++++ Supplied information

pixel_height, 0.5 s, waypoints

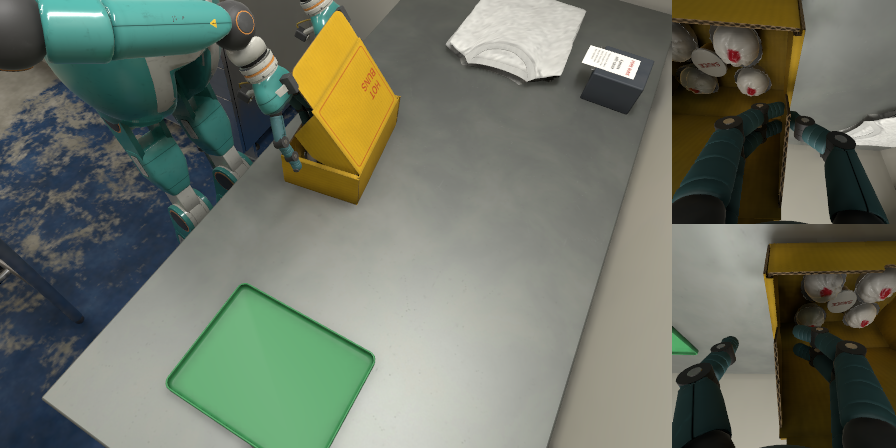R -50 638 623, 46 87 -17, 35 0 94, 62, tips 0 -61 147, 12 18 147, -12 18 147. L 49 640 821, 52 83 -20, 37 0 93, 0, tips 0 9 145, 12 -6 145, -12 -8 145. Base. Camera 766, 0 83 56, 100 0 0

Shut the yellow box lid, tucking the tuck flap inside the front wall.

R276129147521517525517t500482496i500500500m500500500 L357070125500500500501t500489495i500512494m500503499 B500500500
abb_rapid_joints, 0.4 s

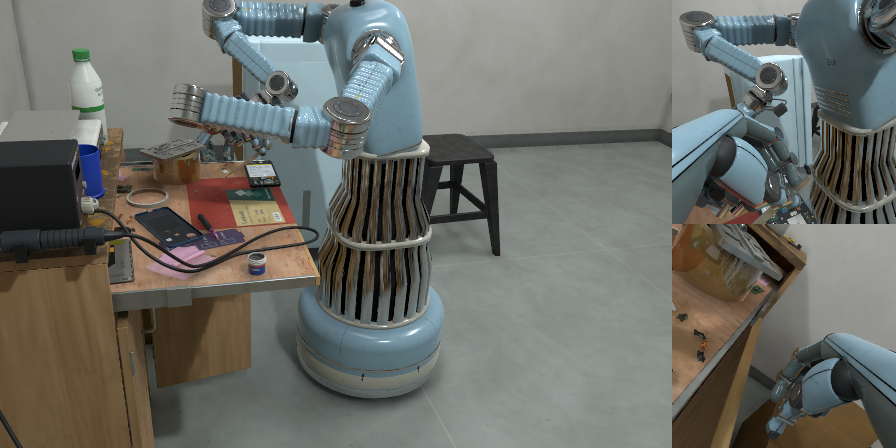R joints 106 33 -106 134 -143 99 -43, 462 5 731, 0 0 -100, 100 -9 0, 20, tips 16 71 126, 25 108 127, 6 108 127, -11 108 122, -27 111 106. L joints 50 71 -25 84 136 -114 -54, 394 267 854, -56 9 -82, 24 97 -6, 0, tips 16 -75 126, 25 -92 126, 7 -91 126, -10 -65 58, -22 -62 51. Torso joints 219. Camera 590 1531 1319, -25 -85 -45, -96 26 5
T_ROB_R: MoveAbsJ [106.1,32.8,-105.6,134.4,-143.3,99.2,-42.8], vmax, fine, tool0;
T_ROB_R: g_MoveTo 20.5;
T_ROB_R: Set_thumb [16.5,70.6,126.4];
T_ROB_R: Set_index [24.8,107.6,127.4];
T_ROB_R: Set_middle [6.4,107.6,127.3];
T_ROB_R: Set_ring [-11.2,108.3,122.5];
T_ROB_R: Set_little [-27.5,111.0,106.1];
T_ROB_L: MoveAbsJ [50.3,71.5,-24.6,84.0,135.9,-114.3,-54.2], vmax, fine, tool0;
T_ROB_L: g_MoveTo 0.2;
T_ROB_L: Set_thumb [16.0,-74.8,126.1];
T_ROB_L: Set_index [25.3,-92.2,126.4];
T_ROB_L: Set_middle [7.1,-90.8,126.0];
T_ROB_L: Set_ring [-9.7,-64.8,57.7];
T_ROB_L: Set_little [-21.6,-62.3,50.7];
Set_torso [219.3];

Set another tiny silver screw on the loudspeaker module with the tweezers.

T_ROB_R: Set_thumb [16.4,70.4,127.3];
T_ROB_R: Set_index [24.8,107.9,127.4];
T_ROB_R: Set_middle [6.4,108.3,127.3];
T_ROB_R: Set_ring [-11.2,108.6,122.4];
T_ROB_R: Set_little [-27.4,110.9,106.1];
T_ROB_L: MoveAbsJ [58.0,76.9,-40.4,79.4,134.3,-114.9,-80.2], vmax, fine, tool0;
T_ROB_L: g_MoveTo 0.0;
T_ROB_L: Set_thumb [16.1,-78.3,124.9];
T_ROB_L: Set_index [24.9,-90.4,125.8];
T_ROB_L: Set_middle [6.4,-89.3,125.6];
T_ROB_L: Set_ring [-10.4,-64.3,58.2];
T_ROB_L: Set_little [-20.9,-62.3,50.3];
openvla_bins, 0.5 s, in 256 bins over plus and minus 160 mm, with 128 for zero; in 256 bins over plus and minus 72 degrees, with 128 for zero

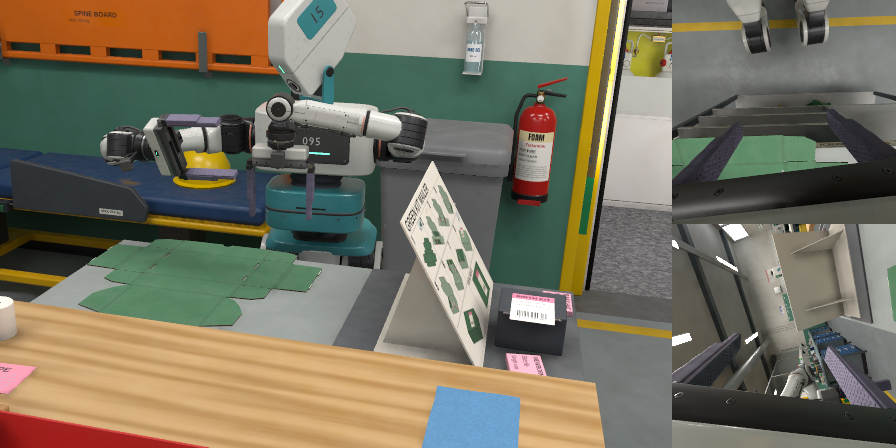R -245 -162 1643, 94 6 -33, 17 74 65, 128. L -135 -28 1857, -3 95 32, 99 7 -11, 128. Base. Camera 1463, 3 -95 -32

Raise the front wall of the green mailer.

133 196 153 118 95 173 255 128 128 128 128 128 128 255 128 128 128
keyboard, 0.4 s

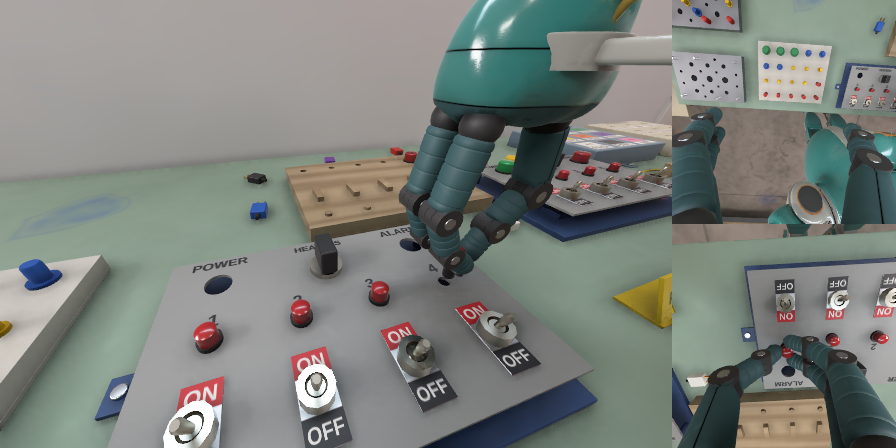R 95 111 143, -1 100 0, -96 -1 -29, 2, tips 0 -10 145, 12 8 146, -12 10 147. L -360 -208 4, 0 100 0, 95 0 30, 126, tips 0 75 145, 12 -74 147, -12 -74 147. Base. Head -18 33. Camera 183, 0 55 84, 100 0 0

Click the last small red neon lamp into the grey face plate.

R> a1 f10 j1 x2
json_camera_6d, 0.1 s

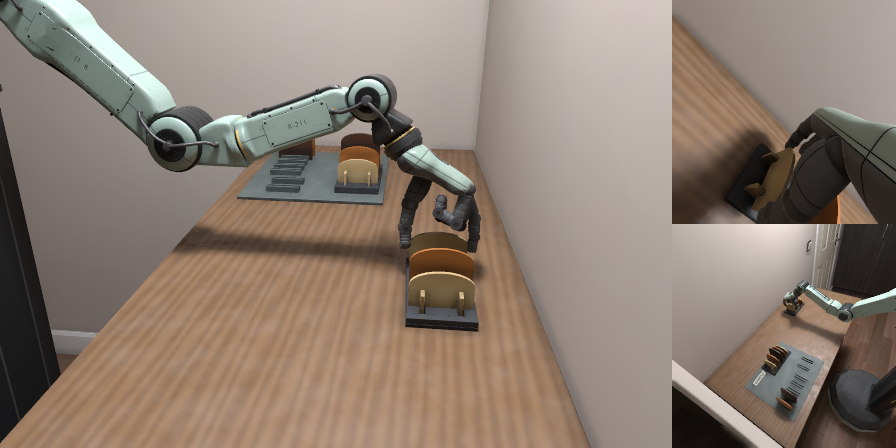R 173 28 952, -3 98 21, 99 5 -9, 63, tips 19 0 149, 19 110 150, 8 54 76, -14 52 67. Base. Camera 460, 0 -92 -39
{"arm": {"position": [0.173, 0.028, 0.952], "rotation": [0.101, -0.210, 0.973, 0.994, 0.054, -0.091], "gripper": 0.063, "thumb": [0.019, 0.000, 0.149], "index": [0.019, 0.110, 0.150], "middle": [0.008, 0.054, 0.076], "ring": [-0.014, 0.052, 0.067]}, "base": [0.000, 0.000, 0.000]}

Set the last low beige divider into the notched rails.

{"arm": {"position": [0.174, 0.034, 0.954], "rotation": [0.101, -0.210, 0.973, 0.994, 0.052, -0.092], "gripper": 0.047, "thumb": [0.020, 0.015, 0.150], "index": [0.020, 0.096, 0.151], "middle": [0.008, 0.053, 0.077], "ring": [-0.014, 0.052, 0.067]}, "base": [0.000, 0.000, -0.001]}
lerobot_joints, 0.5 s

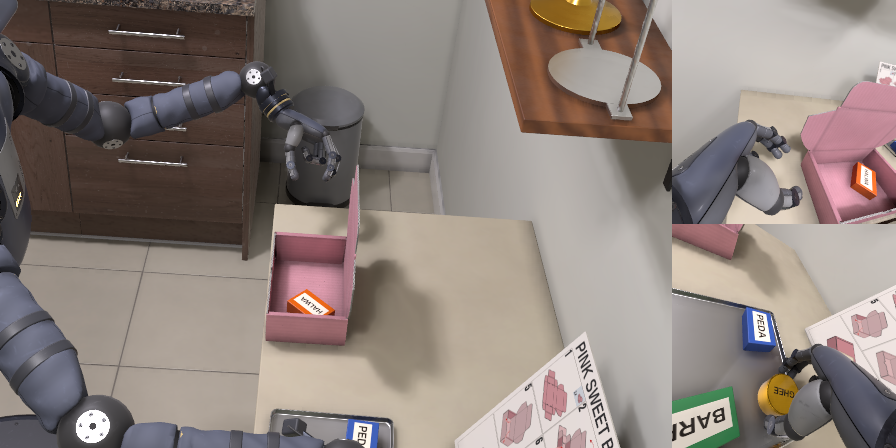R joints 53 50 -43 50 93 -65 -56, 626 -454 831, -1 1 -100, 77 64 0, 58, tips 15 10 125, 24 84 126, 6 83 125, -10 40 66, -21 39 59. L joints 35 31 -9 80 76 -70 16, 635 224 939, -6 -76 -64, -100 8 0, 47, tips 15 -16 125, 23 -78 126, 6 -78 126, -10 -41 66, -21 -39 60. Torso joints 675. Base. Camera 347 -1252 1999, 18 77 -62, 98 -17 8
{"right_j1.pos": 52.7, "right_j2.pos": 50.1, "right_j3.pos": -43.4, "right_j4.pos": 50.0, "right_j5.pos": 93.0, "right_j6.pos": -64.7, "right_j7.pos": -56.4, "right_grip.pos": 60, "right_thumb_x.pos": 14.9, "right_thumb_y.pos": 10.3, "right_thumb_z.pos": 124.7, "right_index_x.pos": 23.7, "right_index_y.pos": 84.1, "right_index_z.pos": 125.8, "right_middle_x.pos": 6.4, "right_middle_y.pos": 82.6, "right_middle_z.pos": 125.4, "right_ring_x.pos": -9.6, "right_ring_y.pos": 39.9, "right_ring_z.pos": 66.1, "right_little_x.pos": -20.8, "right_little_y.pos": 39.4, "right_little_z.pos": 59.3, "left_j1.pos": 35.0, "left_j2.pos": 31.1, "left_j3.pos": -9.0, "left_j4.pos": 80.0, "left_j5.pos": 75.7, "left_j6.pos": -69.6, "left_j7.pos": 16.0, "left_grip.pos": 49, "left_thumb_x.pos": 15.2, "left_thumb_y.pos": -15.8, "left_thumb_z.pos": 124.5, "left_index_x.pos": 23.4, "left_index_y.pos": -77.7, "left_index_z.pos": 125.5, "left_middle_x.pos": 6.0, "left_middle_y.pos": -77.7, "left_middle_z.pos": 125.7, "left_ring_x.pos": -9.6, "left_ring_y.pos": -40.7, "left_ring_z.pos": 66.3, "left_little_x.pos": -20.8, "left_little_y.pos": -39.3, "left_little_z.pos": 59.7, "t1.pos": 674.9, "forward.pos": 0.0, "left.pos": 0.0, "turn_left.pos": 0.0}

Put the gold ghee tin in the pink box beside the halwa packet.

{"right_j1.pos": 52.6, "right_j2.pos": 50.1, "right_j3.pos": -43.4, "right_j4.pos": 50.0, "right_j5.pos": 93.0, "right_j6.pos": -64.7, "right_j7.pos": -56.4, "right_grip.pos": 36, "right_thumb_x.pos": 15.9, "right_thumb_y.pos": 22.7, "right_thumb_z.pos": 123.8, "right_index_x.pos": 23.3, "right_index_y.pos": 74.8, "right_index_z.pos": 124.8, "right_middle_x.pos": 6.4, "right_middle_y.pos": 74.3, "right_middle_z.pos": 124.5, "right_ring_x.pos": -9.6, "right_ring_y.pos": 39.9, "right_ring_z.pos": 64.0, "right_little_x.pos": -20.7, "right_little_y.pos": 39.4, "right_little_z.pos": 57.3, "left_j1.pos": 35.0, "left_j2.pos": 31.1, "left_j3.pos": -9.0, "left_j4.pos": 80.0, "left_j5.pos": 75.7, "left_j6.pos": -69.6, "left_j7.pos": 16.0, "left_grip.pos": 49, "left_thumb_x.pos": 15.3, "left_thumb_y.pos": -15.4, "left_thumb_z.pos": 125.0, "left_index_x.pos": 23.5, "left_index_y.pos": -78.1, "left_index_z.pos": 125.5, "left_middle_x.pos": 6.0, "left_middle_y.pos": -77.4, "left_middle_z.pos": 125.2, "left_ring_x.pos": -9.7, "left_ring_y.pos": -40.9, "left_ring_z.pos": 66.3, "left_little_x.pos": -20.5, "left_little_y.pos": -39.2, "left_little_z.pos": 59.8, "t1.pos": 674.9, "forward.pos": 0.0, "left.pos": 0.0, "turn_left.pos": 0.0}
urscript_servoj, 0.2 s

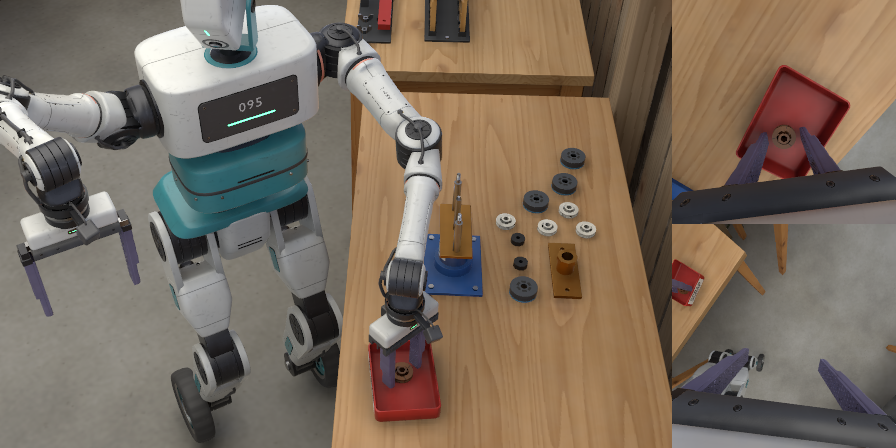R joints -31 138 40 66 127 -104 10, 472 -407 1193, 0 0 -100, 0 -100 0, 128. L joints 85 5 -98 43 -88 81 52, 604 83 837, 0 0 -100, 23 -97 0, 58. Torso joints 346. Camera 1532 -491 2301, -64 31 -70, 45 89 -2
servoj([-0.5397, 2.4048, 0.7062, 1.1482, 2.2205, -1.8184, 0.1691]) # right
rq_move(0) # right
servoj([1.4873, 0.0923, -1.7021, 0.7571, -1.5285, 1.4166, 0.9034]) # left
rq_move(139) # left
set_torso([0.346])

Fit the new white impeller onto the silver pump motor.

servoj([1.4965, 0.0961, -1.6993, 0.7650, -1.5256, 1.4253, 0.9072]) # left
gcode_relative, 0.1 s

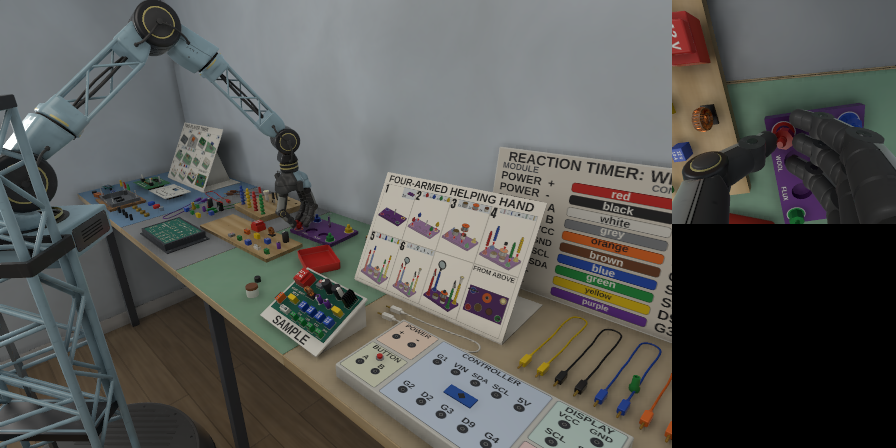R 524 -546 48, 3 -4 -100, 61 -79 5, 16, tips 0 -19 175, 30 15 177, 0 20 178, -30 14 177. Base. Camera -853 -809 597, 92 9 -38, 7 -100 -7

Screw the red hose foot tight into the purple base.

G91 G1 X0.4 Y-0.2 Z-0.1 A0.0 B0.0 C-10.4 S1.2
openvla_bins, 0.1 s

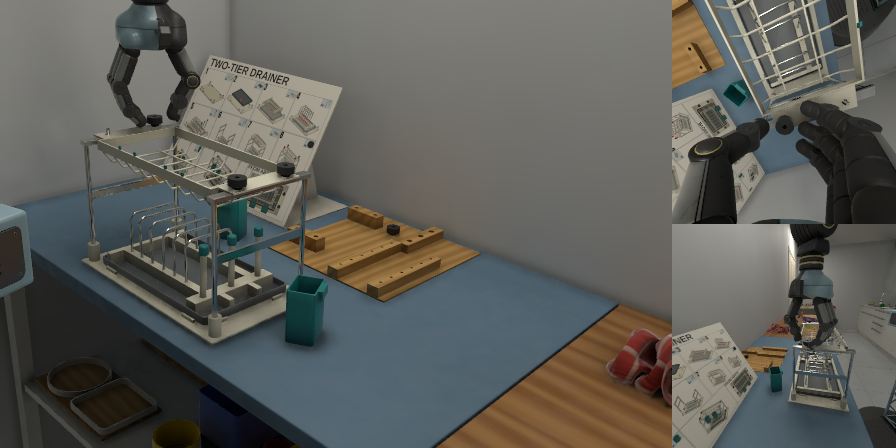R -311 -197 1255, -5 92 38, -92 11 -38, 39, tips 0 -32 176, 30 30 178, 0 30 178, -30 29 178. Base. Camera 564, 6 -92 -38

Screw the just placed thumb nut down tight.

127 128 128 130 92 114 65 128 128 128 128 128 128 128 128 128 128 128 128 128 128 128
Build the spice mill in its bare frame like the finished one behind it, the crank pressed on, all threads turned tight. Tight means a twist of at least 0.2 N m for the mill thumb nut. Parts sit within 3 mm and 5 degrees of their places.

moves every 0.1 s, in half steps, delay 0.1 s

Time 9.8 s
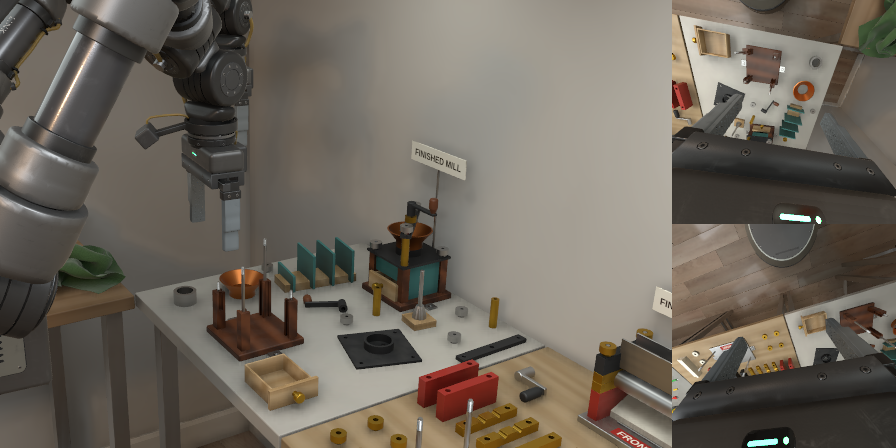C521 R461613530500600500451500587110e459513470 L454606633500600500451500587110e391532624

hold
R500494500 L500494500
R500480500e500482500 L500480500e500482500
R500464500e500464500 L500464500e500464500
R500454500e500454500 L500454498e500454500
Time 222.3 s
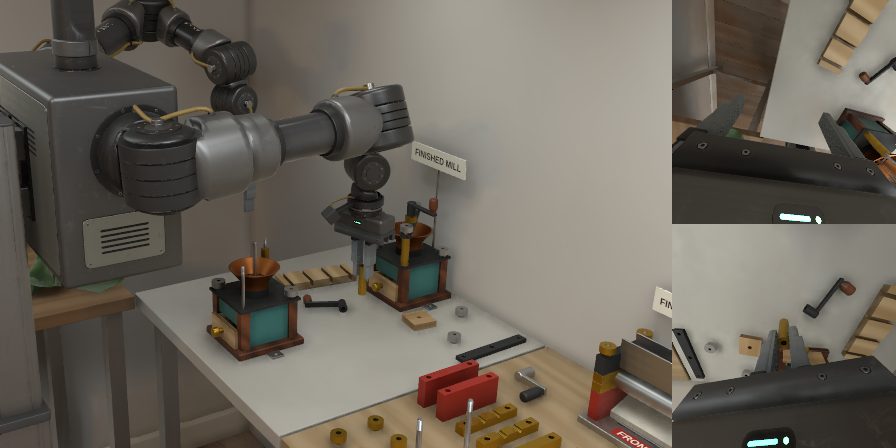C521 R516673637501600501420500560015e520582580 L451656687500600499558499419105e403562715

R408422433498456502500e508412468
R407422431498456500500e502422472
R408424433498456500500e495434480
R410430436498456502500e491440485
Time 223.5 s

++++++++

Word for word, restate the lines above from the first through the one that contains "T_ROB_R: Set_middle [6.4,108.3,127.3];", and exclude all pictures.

pixel_height, 0.5 s, waypoints

R -50 638 623, 46 87 -17, 35 0 94, 62, tips 0 -61 147, 12 18 147, -12 18 147. L 49 640 821, 52 83 -20, 37 0 93, 0, tips 0 9 145, 12 -6 145, -12 -8 145. Base. Camera 766, 0 83 56, 100 0 0

Shut the yellow box lid, tucking the tuck flap inside the front wall.

R276129147521517525517t500482496i500500500m500500500 L357070125500500500501t500489495i500512494m500503499 B500500500
abb_rapid_joints, 0.4 s

R joints 106 33 -106 134 -143 99 -43, 462 5 731, 0 0 -100, 100 -9 0, 20, tips 16 71 126, 25 108 127, 6 108 127, -11 108 122, -27 111 106. L joints 50 71 -25 84 136 -114 -54, 394 267 854, -56 9 -82, 24 97 -6, 0, tips 16 -75 126, 25 -92 126, 7 -91 126, -10 -65 58, -22 -62 51. Torso joints 219. Camera 590 1531 1319, -25 -85 -45, -96 26 5
T_ROB_R: MoveAbsJ [106.1,32.8,-105.6,134.4,-143.3,99.2,-42.8], vmax, fine, tool0;
T_ROB_R: g_MoveTo 20.5;
T_ROB_R: Set_thumb [16.5,70.6,126.4];
T_ROB_R: Set_index [24.8,107.6,127.4];
T_ROB_R: Set_middle [6.4,107.6,127.3];
T_ROB_R: Set_ring [-11.2,108.3,122.5];
T_ROB_R: Set_little [-27.5,111.0,106.1];
T_ROB_L: MoveAbsJ [50.3,71.5,-24.6,84.0,135.9,-114.3,-54.2], vmax, fine, tool0;
T_ROB_L: g_MoveTo 0.2;
T_ROB_L: Set_thumb [16.0,-74.8,126.1];
T_ROB_L: Set_index [25.3,-92.2,126.4];
T_ROB_L: Set_middle [7.1,-90.8,126.0];
T_ROB_L: Set_ring [-9.7,-64.8,57.7];
T_ROB_L: Set_little [-21.6,-62.3,50.7];
Set_torso [219.3];

Set another tiny silver screw on the loudspeaker module with the tweezers.

T_ROB_R: Set_thumb [16.4,70.4,127.3];
T_ROB_R: Set_index [24.8,107.9,127.4];
T_ROB_R: Set_middle [6.4,108.3,127.3];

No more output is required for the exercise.